Accordingly, CB1R activation has been suggested as a target for anxiolytic drug development [15, 43, 44]. Proposed agents for enhancing CB1R activation include THC, which is a potent and direct agonist; synthetic CB1R agonists; FAAH inhibitors and other agents that increase eCB availability, as well as nonpsychoactive cannabis phytocannabinoids, including CBD. While CBD has low affinity for the CB1R, it functions as an indirect agonist, potentially via augmentation of CB1R constitutional activity, or via increasing AEA through FAAH inhibition (reviewed in [21]).
Throughout recent years, cannabis oil has been utilized as a viable treatment for anxiety and depression. Moreover, it is continually being looked into by researchers. Truth be told, the impacts of CBD on anxiety is at present thought to be a standout amongst the most captivating and well-funded sectors of current cannabis research; if development proceeds in the way that it has in the course of the past years, at that point we will unquestionably expand exceptionally compelling means by which oils for anxiety and depression can be utilized as a viable treatment.
Nervous system reset: When we experience a freeze-fight-flight response, activity in the autonomic nervous system (ANS) is altered. Anxiety and fear-inducing situations skew activation of the ANS so that the sympathetic branch is more active than the parasympathetic branch.  Administration of CBD has been shown to prevent overactivity in the sympathetic branch via 5-HT1A partial agonism.  This means that administration of CBD prior to or after a highly stressful event may prevent a full-blown nervous breakdown.

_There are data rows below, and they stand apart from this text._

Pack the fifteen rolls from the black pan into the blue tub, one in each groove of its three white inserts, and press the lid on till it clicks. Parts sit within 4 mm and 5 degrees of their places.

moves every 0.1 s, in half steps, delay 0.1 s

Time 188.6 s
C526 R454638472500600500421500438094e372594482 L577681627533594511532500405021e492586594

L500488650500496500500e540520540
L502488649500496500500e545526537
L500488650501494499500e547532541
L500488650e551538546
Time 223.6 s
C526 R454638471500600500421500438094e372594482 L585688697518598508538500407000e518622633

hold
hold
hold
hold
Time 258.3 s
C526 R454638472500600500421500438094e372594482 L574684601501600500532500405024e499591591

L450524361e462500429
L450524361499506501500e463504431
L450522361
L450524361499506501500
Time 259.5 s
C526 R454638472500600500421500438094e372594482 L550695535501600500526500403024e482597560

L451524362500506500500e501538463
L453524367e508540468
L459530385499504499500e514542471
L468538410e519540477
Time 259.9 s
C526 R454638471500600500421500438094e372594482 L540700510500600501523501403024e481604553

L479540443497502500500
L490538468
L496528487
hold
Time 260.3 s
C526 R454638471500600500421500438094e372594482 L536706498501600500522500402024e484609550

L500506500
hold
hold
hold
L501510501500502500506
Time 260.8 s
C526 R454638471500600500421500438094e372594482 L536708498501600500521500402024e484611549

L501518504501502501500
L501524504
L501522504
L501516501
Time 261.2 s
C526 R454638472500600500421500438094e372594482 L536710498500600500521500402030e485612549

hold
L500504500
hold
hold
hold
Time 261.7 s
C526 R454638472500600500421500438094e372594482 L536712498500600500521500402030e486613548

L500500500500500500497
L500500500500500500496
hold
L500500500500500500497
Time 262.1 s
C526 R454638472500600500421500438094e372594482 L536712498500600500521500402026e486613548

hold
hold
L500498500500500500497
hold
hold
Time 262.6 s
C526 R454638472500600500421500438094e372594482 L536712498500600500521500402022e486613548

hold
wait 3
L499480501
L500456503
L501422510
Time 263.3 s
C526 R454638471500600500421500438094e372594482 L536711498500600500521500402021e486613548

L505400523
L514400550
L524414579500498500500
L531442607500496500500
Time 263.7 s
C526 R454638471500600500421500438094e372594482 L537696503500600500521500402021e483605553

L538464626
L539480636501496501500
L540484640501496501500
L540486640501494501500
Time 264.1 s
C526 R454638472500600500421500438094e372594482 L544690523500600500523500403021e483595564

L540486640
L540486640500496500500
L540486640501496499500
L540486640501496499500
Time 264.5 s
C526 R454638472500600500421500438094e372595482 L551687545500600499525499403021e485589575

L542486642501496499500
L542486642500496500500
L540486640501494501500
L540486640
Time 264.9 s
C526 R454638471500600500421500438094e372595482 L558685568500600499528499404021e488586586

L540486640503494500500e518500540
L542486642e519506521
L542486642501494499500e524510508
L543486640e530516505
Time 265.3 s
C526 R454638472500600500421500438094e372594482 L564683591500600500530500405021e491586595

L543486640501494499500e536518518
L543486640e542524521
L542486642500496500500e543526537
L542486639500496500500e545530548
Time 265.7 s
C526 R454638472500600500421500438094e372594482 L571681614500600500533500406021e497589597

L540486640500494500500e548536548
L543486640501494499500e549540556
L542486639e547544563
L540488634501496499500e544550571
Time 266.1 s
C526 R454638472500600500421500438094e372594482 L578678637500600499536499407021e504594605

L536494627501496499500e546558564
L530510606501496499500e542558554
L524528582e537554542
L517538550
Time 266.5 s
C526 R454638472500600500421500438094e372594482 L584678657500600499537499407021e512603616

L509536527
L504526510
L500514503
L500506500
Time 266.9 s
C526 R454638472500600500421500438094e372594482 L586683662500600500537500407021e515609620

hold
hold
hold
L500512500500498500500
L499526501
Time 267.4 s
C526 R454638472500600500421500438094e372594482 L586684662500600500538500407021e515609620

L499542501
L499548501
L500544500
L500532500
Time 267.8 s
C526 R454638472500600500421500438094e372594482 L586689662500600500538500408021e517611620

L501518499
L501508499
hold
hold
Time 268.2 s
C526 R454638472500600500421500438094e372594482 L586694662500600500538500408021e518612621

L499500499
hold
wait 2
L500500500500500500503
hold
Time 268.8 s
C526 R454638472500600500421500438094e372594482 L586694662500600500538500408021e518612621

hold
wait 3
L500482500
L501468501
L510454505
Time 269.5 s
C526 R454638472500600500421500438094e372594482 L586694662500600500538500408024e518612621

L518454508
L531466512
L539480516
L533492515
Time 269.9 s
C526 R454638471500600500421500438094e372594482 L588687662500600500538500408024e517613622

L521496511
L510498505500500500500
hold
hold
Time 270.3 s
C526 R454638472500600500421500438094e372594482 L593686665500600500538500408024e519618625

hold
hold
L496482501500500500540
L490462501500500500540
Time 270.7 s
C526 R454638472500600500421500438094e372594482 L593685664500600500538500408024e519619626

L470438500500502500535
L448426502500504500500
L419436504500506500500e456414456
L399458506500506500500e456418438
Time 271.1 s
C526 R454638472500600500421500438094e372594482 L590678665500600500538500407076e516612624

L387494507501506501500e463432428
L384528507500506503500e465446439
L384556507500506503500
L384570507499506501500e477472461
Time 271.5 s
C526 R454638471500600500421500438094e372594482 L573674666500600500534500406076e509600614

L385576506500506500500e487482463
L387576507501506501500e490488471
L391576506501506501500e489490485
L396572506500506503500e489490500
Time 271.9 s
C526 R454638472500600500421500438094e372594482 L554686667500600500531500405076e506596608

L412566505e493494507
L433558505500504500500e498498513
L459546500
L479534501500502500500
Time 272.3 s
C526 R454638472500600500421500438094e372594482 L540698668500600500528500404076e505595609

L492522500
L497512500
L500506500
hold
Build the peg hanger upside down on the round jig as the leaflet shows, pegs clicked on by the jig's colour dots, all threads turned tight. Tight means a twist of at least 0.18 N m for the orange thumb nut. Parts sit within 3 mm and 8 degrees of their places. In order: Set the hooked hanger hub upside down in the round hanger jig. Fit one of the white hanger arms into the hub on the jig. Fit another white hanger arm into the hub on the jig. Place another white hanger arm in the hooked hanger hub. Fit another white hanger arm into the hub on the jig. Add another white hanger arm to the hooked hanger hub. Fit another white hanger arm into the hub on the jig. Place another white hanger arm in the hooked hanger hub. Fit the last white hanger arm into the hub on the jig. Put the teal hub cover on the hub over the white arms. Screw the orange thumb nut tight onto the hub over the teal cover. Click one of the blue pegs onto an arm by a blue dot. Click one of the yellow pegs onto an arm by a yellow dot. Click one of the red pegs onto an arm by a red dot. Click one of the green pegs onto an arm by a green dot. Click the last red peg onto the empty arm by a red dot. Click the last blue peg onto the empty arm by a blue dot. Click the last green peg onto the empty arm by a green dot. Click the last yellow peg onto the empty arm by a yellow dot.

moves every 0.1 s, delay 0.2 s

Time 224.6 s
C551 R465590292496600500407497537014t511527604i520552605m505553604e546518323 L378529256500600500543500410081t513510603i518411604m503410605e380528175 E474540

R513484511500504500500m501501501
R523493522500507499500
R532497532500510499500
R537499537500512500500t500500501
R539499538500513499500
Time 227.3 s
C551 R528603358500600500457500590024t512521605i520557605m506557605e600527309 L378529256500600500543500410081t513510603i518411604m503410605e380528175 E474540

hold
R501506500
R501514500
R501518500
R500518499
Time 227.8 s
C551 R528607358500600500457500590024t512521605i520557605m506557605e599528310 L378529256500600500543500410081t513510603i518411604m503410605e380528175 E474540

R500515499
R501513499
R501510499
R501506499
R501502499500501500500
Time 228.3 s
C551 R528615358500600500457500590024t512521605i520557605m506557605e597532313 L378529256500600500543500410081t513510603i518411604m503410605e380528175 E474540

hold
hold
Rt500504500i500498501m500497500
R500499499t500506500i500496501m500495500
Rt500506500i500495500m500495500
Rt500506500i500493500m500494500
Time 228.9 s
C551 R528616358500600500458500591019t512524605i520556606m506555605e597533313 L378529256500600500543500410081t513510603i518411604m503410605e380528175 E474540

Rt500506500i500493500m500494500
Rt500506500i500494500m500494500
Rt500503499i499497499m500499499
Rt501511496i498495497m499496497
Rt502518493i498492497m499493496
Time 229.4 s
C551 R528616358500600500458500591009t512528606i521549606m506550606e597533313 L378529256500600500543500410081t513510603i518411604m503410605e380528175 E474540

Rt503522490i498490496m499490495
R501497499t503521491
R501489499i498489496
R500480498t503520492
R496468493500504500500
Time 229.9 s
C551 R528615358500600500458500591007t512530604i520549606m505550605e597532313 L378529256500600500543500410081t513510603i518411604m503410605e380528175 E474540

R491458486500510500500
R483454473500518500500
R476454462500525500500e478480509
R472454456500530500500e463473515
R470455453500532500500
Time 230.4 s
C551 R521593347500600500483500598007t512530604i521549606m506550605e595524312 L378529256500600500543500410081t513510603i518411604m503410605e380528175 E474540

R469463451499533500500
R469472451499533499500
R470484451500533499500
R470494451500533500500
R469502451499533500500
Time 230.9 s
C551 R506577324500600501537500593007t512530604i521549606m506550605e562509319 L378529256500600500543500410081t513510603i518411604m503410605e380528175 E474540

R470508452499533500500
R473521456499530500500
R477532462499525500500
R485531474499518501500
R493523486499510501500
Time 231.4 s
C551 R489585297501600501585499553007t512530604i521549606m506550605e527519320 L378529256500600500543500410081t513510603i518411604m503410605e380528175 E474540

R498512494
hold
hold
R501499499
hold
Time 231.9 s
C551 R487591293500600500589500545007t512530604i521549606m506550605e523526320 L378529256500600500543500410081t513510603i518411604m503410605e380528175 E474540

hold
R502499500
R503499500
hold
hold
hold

Over the past two years, 17 states have passed laws legalizing CBD so that patients can obtain the drug without fear of prosecution from local authorities. For intractable childhood epilepsies—the sorts of seizure disorders that for centuries have ruined lives and shattered families, the ones even specialists like Hernandez dread—CBD could be a miracle cure.
How do you take it? CBD products comes in a variety of forms, including tinctures, gel caps, and topical applications. One athlete-focused company, Floyd’s of Leadville, offers a protein recovery powder and a carb drink that contain CBD. (That’s Floyd as in Floyd Landis, the former professional cyclist who was stripped of his 2006 Tour de France title for failing a drug test and who helped to expose Lance Armstrong’s doping.) Another athlete-focused company, PurePower Botanicals, offers capsules that combine CBD with herbs and other purported medicinals, such as turmeric. PurePower says that the non-hemp-derived ingredients increase the effectiveness of the products’ CBD.
Subjects were instructed to abstain from alcohol for 24 h and caffeine for at least 24 h before each visit to the laboratory. Subjects who reported having less than 6 h of sleep the previous night were excluded from the trial. After at least 8 h of fasting, subjects were instructed to have a light, standardized meal 2 h before the experiment. For the present study, a randomized, double blind, and crossover model was used. Once one volunteer gave up participating the study, the 26 participants were assessed on two different occasions, in a 2-week interval, with identical procedures except for the substance that was administered. In each visit, participants were first submitted to a cognitive and subjective evaluation, then an oral dose of CBD (300 mg) or placebo was administered 30 min before the polysomnographic recordings began.
Preclinical evidence conclusively demonstrates CBD’s efficacy in reducing anxiety behaviors relevant to multiple disorders, including PTSD, GAD, PD, OCD, and SAD, with a notable lack of anxiogenic effects. CBD’s anxiolytic actions appear to depend upon CB1Rs and 5-HT1ARs in several brain regions; however, investigation of additional receptor actions may reveal further mechanisms. Human experimental findings support preclinical findings, and also suggest a lack of anxiogenic effects, minimal sedative effects, and an excellent safety profile. Current preclinical and human findings mostly involve acute CBD dosing in healthy subjects, so further studies are required to establish whether chronic dosing of CBD has similar effects in relevant clinical populations. Overall, this review emphasizes the potential value and need for further study of CBD in the treatment of anxiety disorders.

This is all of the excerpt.